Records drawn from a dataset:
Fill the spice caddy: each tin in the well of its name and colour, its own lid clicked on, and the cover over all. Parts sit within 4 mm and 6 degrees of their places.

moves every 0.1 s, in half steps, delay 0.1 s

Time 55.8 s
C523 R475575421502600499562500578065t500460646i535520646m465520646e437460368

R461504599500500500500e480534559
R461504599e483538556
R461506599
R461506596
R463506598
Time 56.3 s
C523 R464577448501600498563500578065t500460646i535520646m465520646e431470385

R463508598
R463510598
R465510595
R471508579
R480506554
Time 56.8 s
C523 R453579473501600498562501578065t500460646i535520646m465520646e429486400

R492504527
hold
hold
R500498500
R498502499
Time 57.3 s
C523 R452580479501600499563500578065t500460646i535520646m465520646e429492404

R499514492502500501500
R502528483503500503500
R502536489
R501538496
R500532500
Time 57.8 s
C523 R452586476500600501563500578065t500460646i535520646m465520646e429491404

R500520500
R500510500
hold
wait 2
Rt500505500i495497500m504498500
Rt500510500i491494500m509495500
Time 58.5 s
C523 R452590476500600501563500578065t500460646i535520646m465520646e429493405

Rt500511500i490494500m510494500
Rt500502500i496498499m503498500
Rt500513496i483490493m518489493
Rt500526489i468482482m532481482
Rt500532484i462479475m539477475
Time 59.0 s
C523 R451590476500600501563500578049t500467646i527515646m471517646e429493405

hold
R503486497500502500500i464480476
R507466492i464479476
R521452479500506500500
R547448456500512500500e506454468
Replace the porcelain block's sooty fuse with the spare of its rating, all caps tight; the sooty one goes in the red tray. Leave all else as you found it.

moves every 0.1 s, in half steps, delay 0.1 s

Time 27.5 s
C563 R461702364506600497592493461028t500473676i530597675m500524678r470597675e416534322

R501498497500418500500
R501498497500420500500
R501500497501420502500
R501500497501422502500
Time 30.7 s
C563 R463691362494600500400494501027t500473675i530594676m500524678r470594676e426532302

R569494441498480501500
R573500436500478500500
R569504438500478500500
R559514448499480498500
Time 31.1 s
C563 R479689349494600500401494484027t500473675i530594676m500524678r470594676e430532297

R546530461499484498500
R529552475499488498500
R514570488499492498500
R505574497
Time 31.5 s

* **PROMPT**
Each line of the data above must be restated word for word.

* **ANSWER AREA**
Fill the spice caddy: each tin in the well of its name and colour, its own lid clicked on, and the cover over all. Parts sit within 4 mm and 6 degrees of their places.

moves every 0.1 s, in half steps, delay 0.1 s

Time 55.8 s
C523 R475575421502600499562500578065t500460646i535520646m465520646e437460368

R461504599500500500500e480534559
R461504599e483538556
R461506599
R461506596
R463506598
Time 56.3 s
C523 R464577448501600498563500578065t500460646i535520646m465520646e431470385

R463508598
R463510598
R465510595
R471508579
R480506554
Time 56.8 s
C523 R453579473501600498562501578065t500460646i535520646m465520646e429486400

R492504527
hold
hold
R500498500
R498502499
Time 57.3 s
C523 R452580479501600499563500578065t500460646i535520646m465520646e429492404

R499514492502500501500
R502528483503500503500
R502536489
R501538496
R500532500
Time 57.8 s
C523 R452586476500600501563500578065t500460646i535520646m465520646e429491404

R500520500
R500510500
hold
wait 2
Rt500505500i495497500m504498500
Rt500510500i491494500m509495500
Time 58.5 s
C523 R452590476500600501563500578065t500460646i535520646m465520646e429493405

Rt500511500i490494500m510494500
Rt500502500i496498499m503498500
Rt500513496i483490493m518489493
Rt500526489i468482482m532481482
Rt500532484i462479475m539477475
Time 59.0 s
C523 R451590476500600501563500578049t500467646i527515646m471517646e429493405

hold
R503486497500502500500i464480476
R507466492i464479476
R521452479500506500500
R547448456500512500500e506454468
Replace the porcelain block's sooty fuse with the spare of its rating, all caps tight; the sooty one goes in the red tray. Leave all else as you found it.

moves every 0.1 s, in half steps, delay 0.1 s

Time 27.5 s
C563 R461702364506600497592493461028t500473676i530597675m500524678r470597675e416534322

R501498497500418500500
R501498497500420500500
R501500497501420502500
R501500497501422502500
Time 30.7 s
C563 R463691362494600500400494501027t500473675i530594676m500524678r470594676e426532302

R569494441498480501500
R573500436500478500500
R569504438500478500500
R559514448499480498500
Time 31.1 s
C563 R479689349494600500401494484027t500473675i530594676m500524678r470594676e430532297

R546530461499484498500
R529552475499488498500
R514570488499492498500
R505574497
Time 31.5 s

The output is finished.